All of these ancillary services were designed to prepare the guest for sleep in a fresh clean bed:

  • Turn down services highlighted the inviting white bedding.
  • Removing coverlets and bed accessories in the evening drew attention to the simplicity of the clean sheets.
  • Turning off all lights apart from the bedside lamp focused the guest on the crisp cool of the white pillows.

Worldwide hotels now spend a great deal of effort in showcasing to guests just how perfect their bedding is. When it works, guests sleep well.
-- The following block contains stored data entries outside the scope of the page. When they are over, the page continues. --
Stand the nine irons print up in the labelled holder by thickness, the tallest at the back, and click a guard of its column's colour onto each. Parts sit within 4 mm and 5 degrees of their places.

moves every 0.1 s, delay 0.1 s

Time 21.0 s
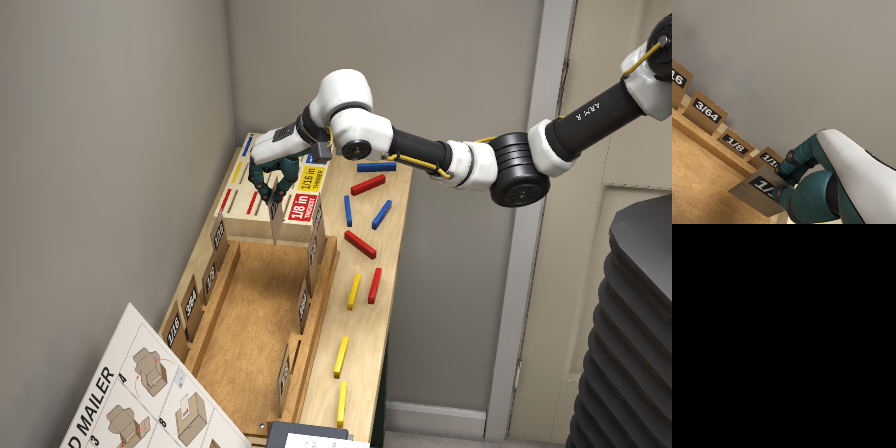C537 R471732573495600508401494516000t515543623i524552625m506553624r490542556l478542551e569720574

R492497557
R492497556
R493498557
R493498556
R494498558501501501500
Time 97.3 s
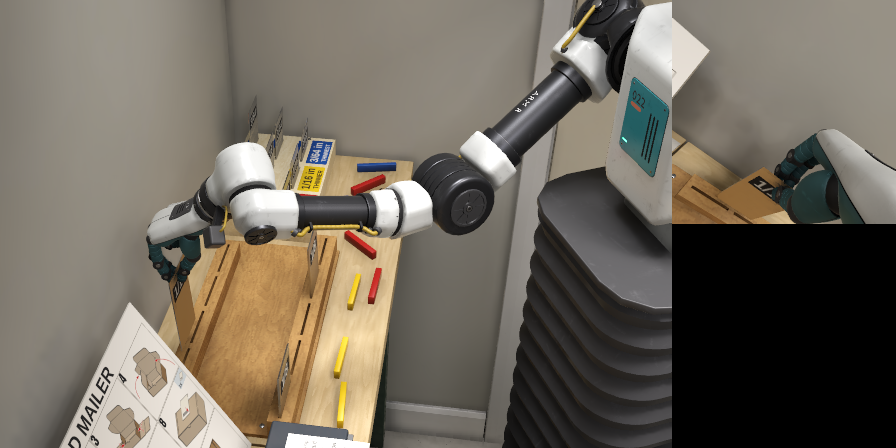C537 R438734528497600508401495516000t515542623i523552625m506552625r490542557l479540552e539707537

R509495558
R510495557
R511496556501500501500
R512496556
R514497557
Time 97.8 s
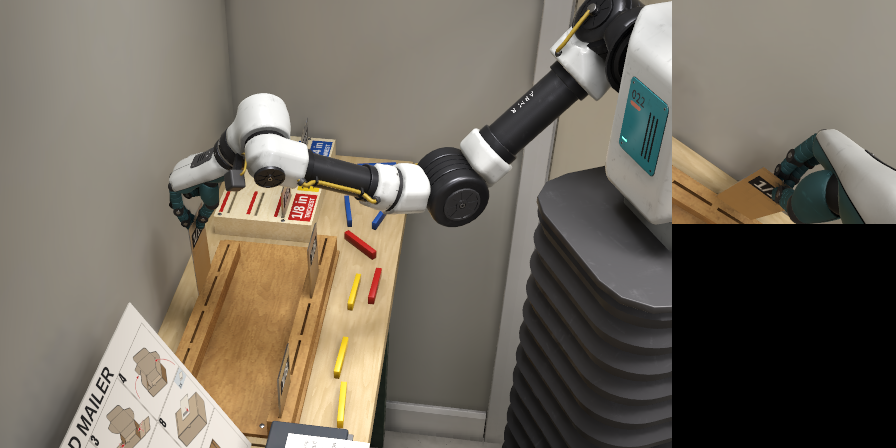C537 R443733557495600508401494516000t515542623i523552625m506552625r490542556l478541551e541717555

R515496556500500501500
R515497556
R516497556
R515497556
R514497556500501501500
And a guest who sleeps well is the most likely to return.

The scent revolution

Nothing revives the past so completely as a smell that was once associated with it (Vladimir Nabokov)

As humans we’re programmed to associate, to forge sense links, to tie sensory input with memory and use it as a trigger in our decision making and choices.
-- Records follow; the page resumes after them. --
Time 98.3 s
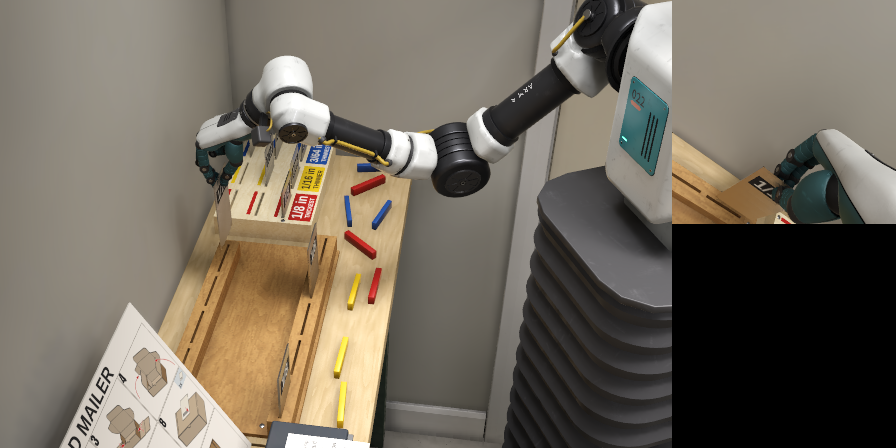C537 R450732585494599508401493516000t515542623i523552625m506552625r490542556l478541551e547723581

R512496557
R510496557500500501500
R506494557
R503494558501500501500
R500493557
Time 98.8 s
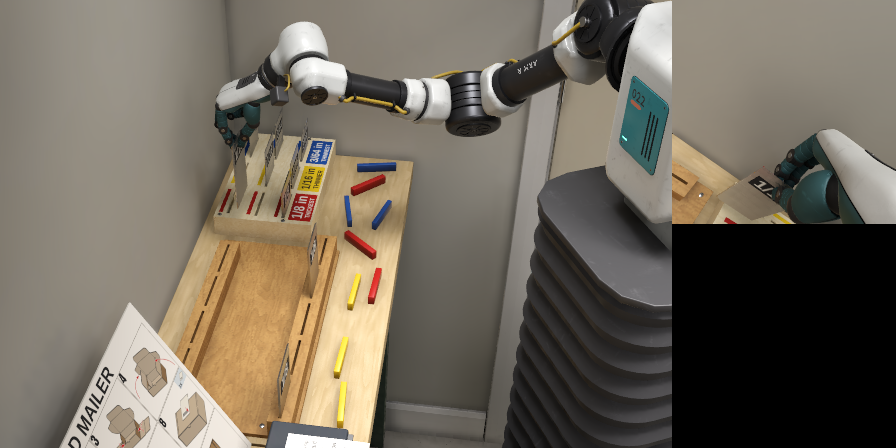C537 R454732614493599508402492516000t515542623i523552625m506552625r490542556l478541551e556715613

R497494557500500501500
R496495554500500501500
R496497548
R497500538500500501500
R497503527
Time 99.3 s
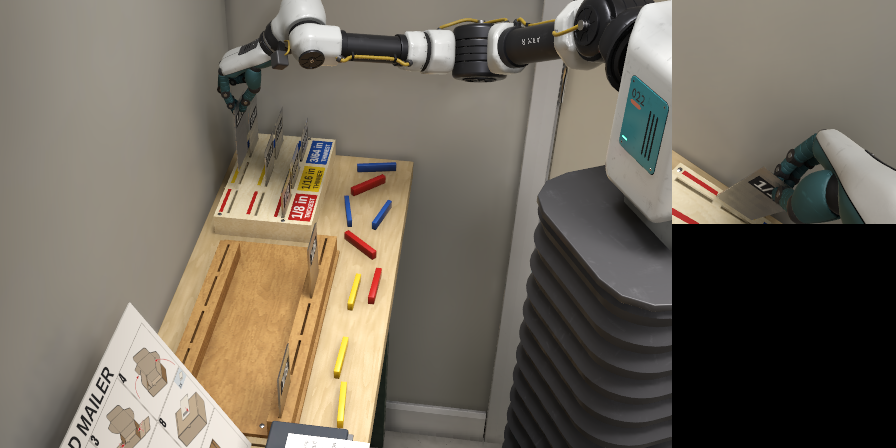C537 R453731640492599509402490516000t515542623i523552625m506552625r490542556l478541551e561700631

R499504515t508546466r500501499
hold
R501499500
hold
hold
Color is important to us – we associate white with luxury, with cleanliness and calm for example. But smell is equally important and a much more amorphous concept to quantify.

The home scents market continues to grow, and tucked securely within the variety of scents are those associated with fresh bedding.

There’s an almost endless list of blue and white marketing designed to make us think of a freshly made bed: clean cotton, fresh linen, newly washed, crisp cotton, and the list of bedding-scent names goes on.

It’s doubtful if when asked any individual could describe the scent of fresh linen. It doesn’t really have a distinctive smell, even though advertising agencies can convince us that it does!

Instead, we’re triggered by a combination of a light clean scent. Recipes are closely guarded secrets, but are thought to contain combinations of jasmine, lilac, peony, Egyptian musk and French vanilla with notes of powder. And of course, the essential ingredient of our own memory of the feeling of a newly changed bed.


There’s a clear sleep benefit in changing bed linen as often as possible. And although it appears to be as a result of a psychological feel good factor, it’s none the less powerful for that.

The smooth feel of pressed cotton as we slide between cool sheets ready for a gentle night’s sleep – we love that feeling.

We would probably benefit from changing our bedding at home more often and making a little bit more of an effort with it.

Anecdotal evidence from online forums and messages boards suggest that the pressing of bedding is a chore too far in the 21st century home, although the feel of freshly ironed sheets is reported as such a joy.

We make huge efforts to be nice to ourselves. We watch our diets and exercise and we buy gadgets and expensive mattresses to ensure a good night’s sleep.  Maybe we should start with just changing our bedding more often.